Belarus accused of 'shocking' brutality against migrants

20 Dec, 2021 16:37 / Updated 2 years ago

By Jonny Tickle

During the crisis on the border with Poland, Belarusian guards used violence against migrants from the Middle East and Africa, in an attempt to force them to enter Poland as soon as possible, Amnesty International has claimed.

In a document released on Monday, following interviews with 75 refugees who were stranded on the border between the two countries, the London-based human rights organization accused the Belarusian authorities of “shocking levels of brutality.”

The report follows last month’s massive growth in the number of refugees on the Belarus-Poland border.
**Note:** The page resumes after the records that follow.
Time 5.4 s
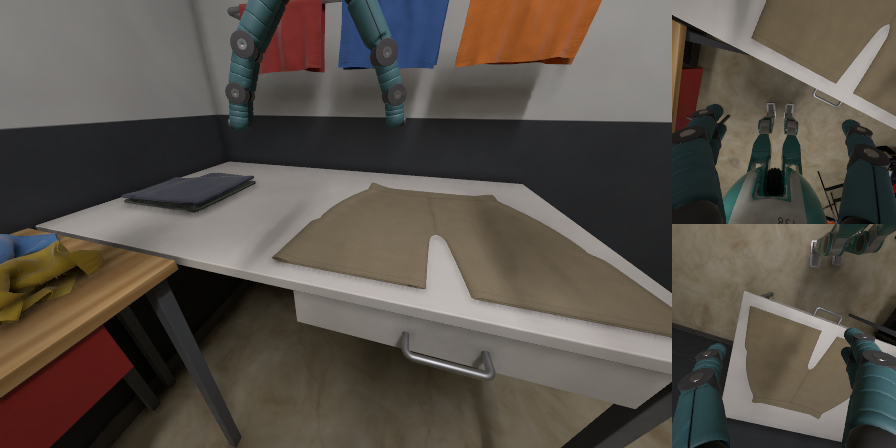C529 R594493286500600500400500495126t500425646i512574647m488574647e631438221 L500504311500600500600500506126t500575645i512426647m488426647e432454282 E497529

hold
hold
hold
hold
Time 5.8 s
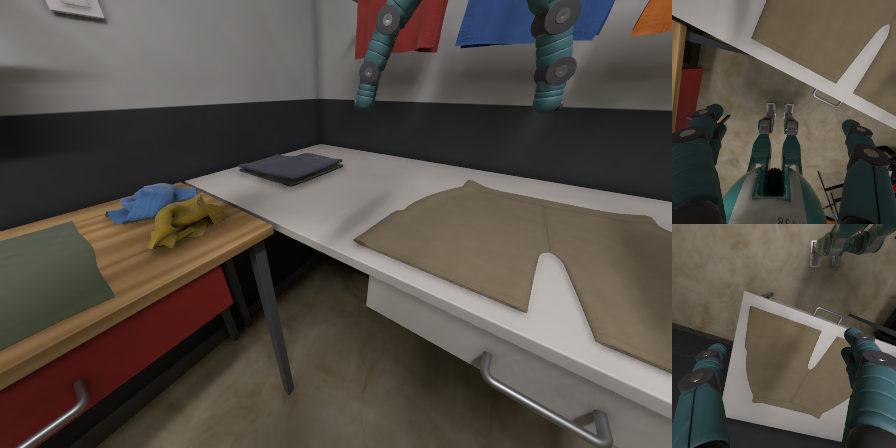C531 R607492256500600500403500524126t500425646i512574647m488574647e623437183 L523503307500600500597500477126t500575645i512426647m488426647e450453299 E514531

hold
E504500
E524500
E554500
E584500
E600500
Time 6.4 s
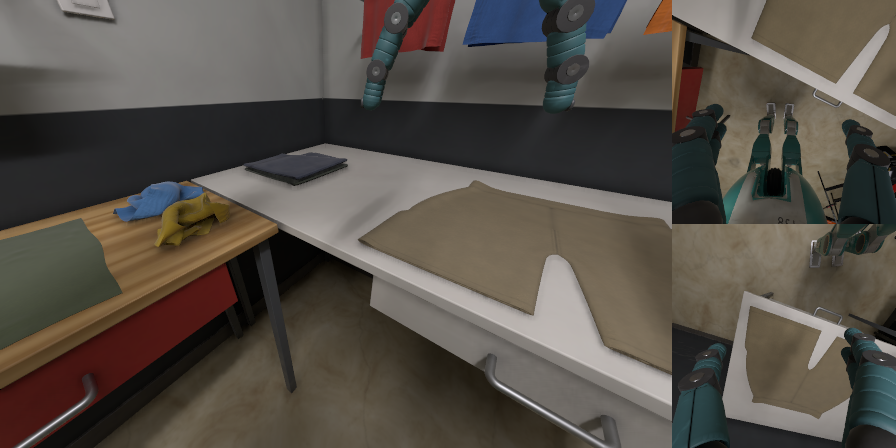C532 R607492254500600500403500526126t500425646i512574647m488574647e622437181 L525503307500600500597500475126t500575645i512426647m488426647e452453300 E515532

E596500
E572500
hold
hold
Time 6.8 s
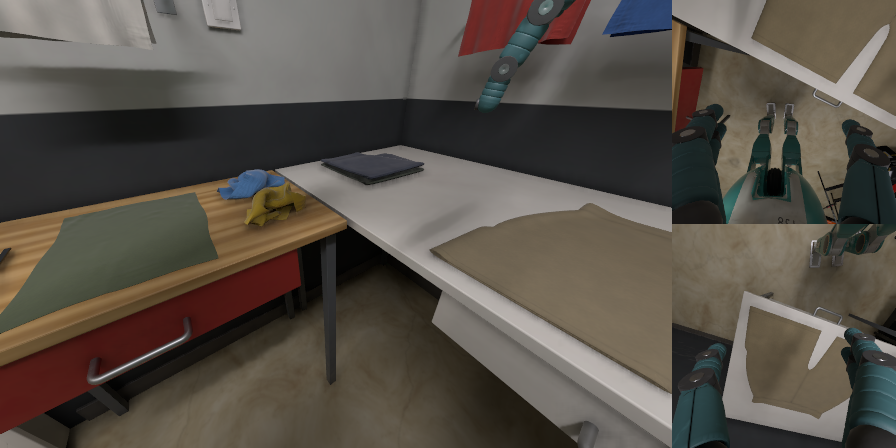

The migrant crisis began earlier this year when asylum-seekers flocked to Minsk in an attempt to cross over into the EU.

The situation escalated on November 6, when several thousand people marched together to the border. Some of them tried to enter Polish territory by breaking down barbed-wire fencing. The Polish border guards have refused to let anyone cross, accusing the Belarusian authorities of shipping in thousands of migrants as a weapon of “hybrid war.”

Amnesty mainly spoke to Iraqis and Syrians, along with people from a handful of other countries. According to the interviewees, the asylum-seekers suffered from “beatings and other serious torture,” including being deprived of “food, water, shelter, and sanitation.”

According to a Syrian man interviewed, he was part of a group of around 80 people driven in a military truck to the border.

“They offloaded us… There were about ten [Belarusian] soldiers and they had four dogs with them,” he said. “They said they would let the dogs loose so if we didn’t run fast, we would get bitten. The soldiers ran after us beating anyone who didn’t run fast enough with batons. After they had chased us for about 200 meters the soldiers turned around, leaving us in the buffer zone in the middle of the woods. Families had been separated. Those bitten by the dogs were bleeding.”

In the same report, Amnesty also took aim at the Polish border guards, “accusing them of playing a sordid game with human lives.” According to Amnesty International Refugees and Migrant Rights Researcher Jennifer Foster, the people at the border “find themselves between a rock and a hard place.”

“Stranded in what is effectively an exclusion zone on Belarus’s border with the EU, they face hunger, exposure and shocking levels of brutality from Belarusian forces repeatedly forcing them into Poland where they are systematically pushed back by Polish officers,” she said.

According to Amnesty, many asylum-seekers who made it across the border were pushed back to Belarus without any due process. This is despite migrants expressing their intention to apply for asylum in the European Union. According to EU law, Poland is obliged to consider all asylum applications.

“Polish security forces clearly witnessed the mistreatment asylum seekers and migrants suffered on the Belarusian side, and yet still turned them back across the border fence,” the report continues, noting that the Polish authorities frequently damaged phones and pepper-sprayed those wanting to migrate.

“Thousands of people – including many fleeing war and conflict – find themselves stuck in Belarus in the depths of winter in extremely precarious conditions. Instead of receiving the care they need, they are subjected to brutal violence. Belarus must immediately cease this violence, and EU member states must stop denying people the chance to escape these egregious violations let alone returning them to Belarus to face them again and again,” Foster said.